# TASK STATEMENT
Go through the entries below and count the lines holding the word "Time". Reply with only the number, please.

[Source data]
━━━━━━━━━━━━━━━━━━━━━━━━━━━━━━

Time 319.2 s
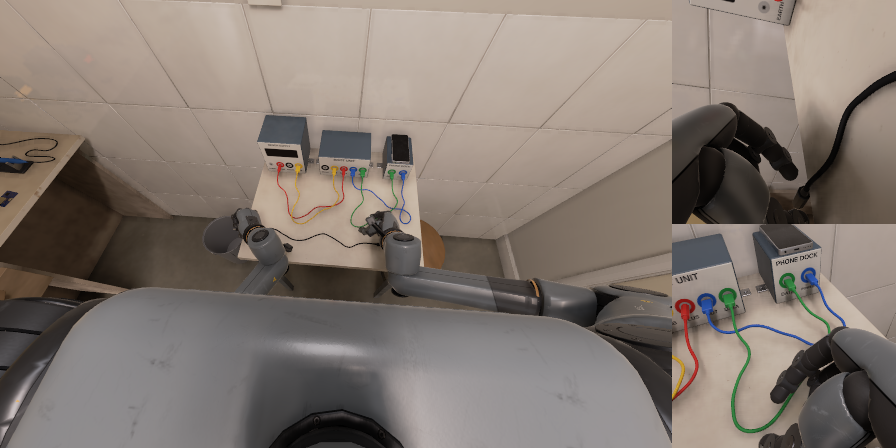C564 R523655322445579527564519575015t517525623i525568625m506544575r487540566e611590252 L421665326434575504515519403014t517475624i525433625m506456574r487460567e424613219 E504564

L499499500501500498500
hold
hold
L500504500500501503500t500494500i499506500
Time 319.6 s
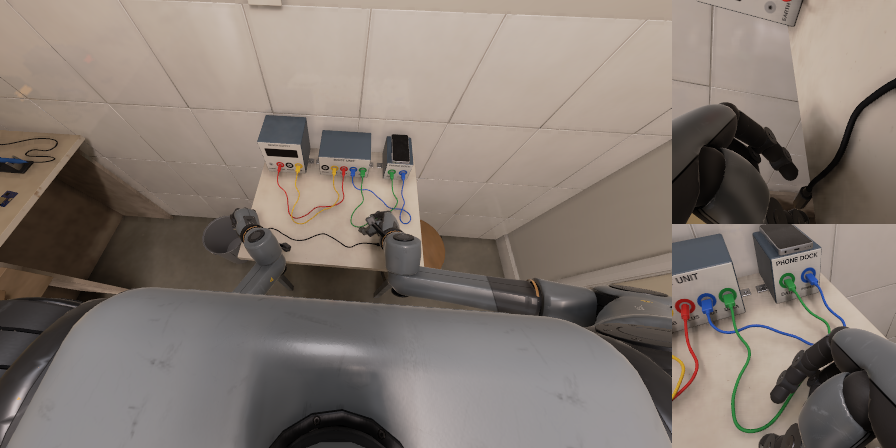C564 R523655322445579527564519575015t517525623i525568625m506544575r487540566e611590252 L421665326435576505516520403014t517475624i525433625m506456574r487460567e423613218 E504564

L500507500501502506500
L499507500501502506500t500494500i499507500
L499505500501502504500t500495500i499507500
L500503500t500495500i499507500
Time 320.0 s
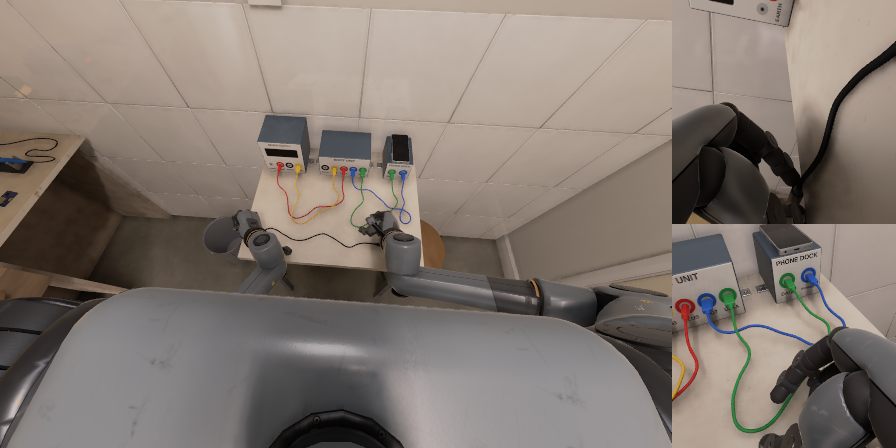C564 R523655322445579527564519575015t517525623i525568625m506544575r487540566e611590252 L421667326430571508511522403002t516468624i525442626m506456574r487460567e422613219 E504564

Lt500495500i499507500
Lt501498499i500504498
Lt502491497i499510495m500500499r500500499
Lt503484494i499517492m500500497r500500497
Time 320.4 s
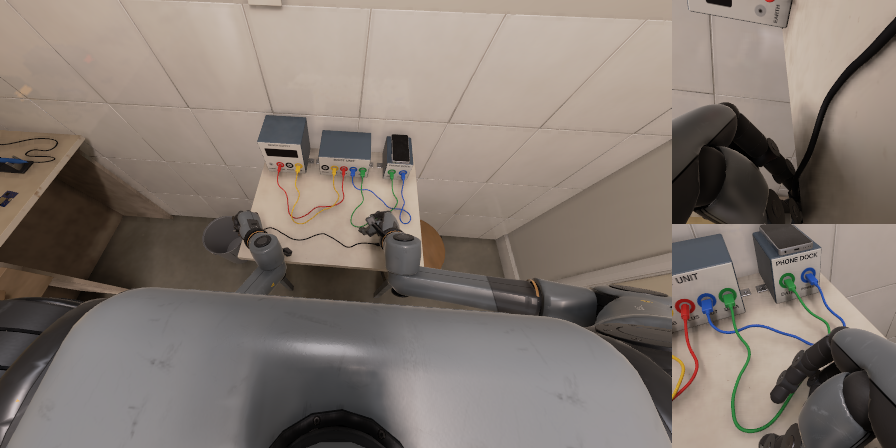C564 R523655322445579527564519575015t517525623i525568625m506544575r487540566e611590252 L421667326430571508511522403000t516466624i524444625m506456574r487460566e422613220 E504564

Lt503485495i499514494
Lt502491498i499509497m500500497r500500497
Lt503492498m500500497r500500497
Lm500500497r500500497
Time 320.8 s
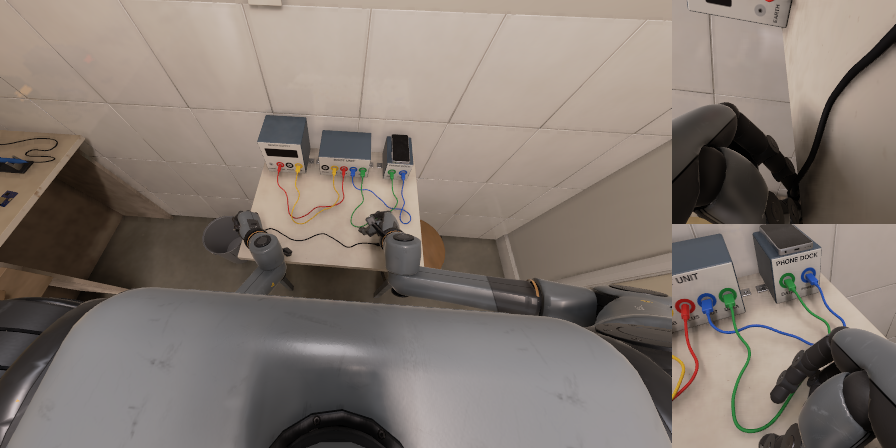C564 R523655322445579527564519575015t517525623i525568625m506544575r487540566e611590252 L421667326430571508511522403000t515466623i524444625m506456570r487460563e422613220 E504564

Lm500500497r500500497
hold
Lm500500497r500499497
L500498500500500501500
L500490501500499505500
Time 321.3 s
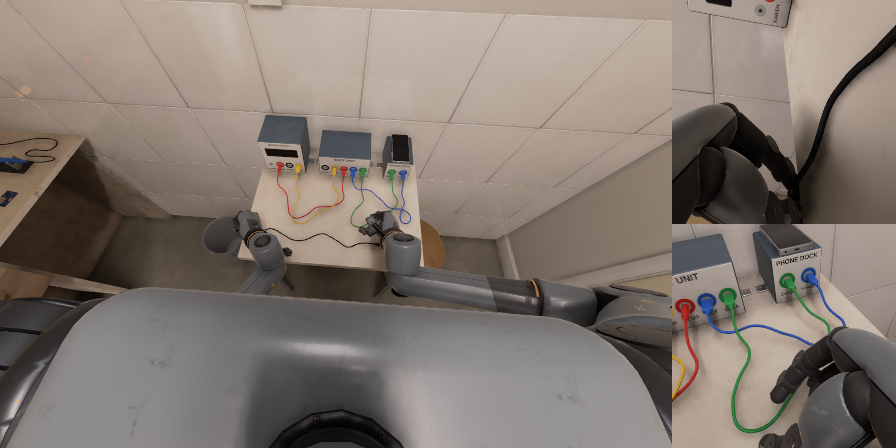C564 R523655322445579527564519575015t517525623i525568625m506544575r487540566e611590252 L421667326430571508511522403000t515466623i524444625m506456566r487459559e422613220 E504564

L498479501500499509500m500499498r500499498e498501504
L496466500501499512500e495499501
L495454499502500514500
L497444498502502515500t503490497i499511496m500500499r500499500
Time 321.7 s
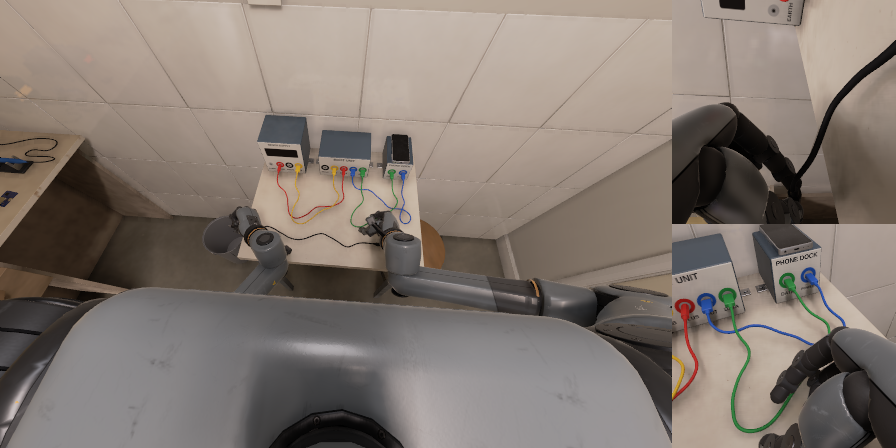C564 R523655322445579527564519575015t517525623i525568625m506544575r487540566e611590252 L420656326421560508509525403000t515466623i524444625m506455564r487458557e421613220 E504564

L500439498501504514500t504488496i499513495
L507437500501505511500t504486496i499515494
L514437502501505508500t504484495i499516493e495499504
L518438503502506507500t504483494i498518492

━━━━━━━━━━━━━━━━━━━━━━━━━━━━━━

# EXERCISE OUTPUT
7